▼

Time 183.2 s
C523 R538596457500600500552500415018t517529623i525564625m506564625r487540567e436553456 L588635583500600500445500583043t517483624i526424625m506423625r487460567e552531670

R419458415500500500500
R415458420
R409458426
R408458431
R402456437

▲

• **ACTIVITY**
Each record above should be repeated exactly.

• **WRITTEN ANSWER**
Time 183.2 s
C523 R538596457500600500552500415018t517529623i525564625m506564625r487540567e436553456 L588635583500600500445500583043t517483624i526424625m506423625r487460567e552531670

R419458415500500500500
R415458420
R409458426
R408458431
R402456437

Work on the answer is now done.